Haha. "I was starting to think you guys wouldn't catch on." As I say this, Sora lets go of my hand, unfortunately, then gets up. But even as I still address Goofy, he keeps his blue eyes on me the whole time. It's a little unnerving, and a little not. "Sora never did pick the brightest friends."

"Whadaya mean by that?" I mean, I'm not so bright as to be his friend all these years. I'm not so bright as to have fallen in love with my best friend after all this time. I think… I can truly say that now.
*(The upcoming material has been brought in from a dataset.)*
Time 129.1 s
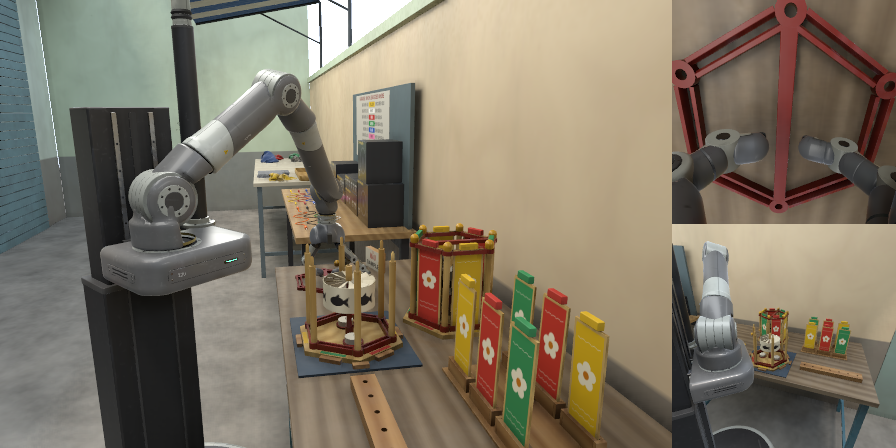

After we left the islands, whenever I thought about us, something would always be in the way or be happening at that time, and I'd push the subject further down, deep inside the most shadowy places in my heart. (That was the part of my heart where I was a little pessimistic about Sora and all the time he would spend with Kairi.) But now, being together after all this, I think I can finally admit it to myself, and maybe one day... to him too.

"Why didn't you let me know you were okay?" Ah yes, my chance to explain.

"I told you, I didn't want be found." I look away. "Not like this ... I couldn't." I raised my hands in hopes he understood where I was coming from. "I fought with Ansem, with... Xehanort's heartless-- when it invaded my heart and I won." Sometimes I still feel silly for ever letting it into my heart in the first place. Even as I said this to Sora, I couldn't help but feel ashamed. I also felt a little jealous because not only was I was running from the darkness, but he never gave in either. We had always been rivals, but in this battle, Sora won with flying colours. And all he had to do was follow his heart. So did that mean that my heart was not as strong before? "But to use the power of darkness, I had to become Ansem myself."

"Does that mean you can't change back?" I sure as hell hope not! I've almost forgotten what it's like not to be six feet tall. Hopefully when I'm back to my normal proportions, I can get used to my own body again.

"This battle isn't over. And until it is, I still need the power of darkness." That's weird for me to say. Sora doesn't need what strength he didn't already have. I remember what Ansem said to me in Castle Oblivion. 'I still couldn't beat him and I had darkness on my side.' Even when I fought Roxas, (He was different from Sora, but they had the same heart) the only reason I defeated him, was because of this other power –Power that didn't come from inside me, like Sora's.

"Then... let's finish it. You're still Riku, no matter what." You'll always be able to see that better than anyone else, won't you, Sora? I smiled (or at least on the inside). "So how 'bout it? Think we can handle one last rumble together? The King's waiting!"

I smiled. That's the Sora I know and love.